In altri nostri precedenti articoli ospitati su Supermoney abbiamo più volte indicato come il lettore possa usufruire di questa nuova possibilità di lavorare, anche part time, da casa o dal proprio ufficio tramite la rete internet, sostanzialmente "scommettendo" sul rafforzamento o sull'indebolimento di una moneta rapportata ad un'altra moneta ufficiale dei vari stati mondiali.

In questo breve intervento vogliamo focalizzare l'attenzione su altri termini di uso corrente che ricorrono costantemente mentre si opera nel grande mercato mondiale del Forex, un mercato che pur non avendo una sede fisica frequentabile ( a tal proposito ricordiamo che si definisce OTC), è il più ricco in fatto di liquidità che esista o sia mai esistito.

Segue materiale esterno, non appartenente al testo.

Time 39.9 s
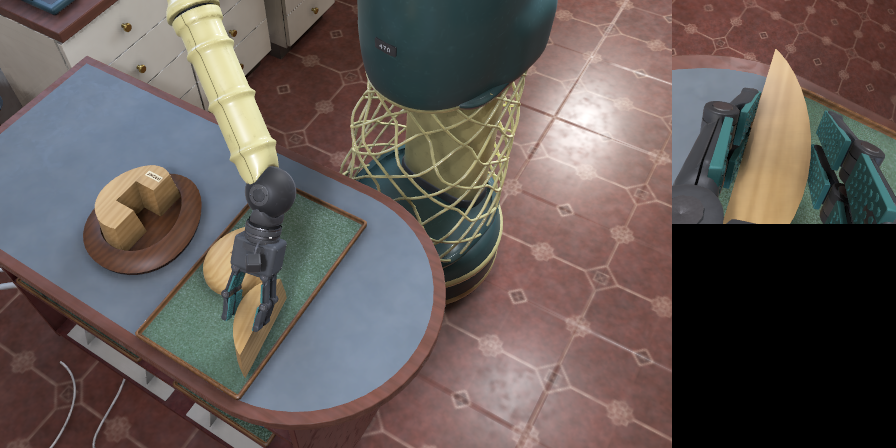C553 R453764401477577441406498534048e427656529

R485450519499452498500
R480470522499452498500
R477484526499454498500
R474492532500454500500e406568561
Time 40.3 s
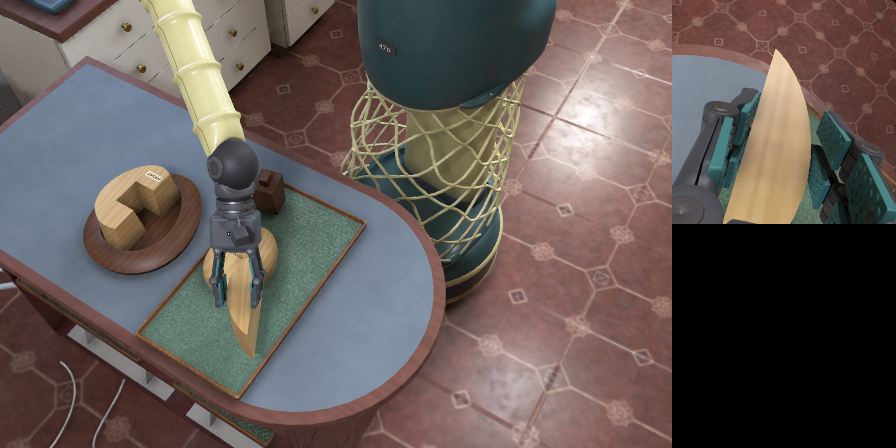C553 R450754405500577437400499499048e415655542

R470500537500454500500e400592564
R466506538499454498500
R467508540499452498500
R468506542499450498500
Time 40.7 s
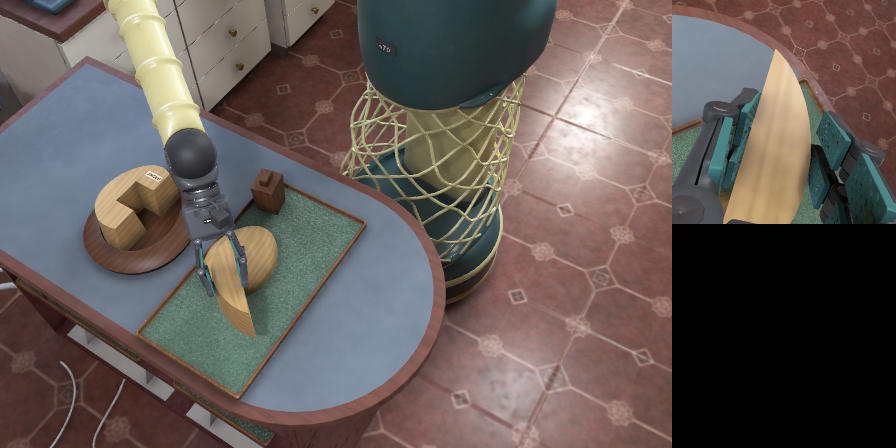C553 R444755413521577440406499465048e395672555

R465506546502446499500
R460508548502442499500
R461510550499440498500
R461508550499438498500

Durante le varie fasi della giornata dedicata agli scambi, a seconda dell'apertura e della chiusura delle borse (il cui andamento - in virtù degli orari e dei loro fusi - fa si che sul Forex di fatto non tramonti mail il sole cosa che per ben cinque giorni alla settimana 24 ore su 24 consente anche al più piccolo e nuovo degli investitori di dare impulso ai propri ordini senza alcuna sosta!) si determinano i vari prezzi a ritmi incalzanti. Ecco che la volatilità, cioè la capacità di indebolirsi o di rafforzarsi da parte delle valute con grande velocità rispetto al tempo, è sempre in agguato per cui è preferibile - noi lo suggeriamo sempre - guadagnare piccoli profitti e pentirsi che rischiare troppo per poi farsi male con perdite secche. Allora scopriamo che con il termine:

  • HIGH definiamo il prezzo bid più alto della giornata, definito anche come il massimo di giornata.
  • Con il termine LOW indichiamo il prezzo ask più basso della giornata, definibile pure come il minimo di giornata.
  • Con la parola CHANGE precisiamo la variazione espressa in percentuale tra il primo prezzo di giornata (alla mezzanotte ora del server) e il prezzo attuale.
  • Alla definizione RANGE concentriamo la percentuale di variazione tra il prezzo bid di apertura di giornata al prezzo bid corrente.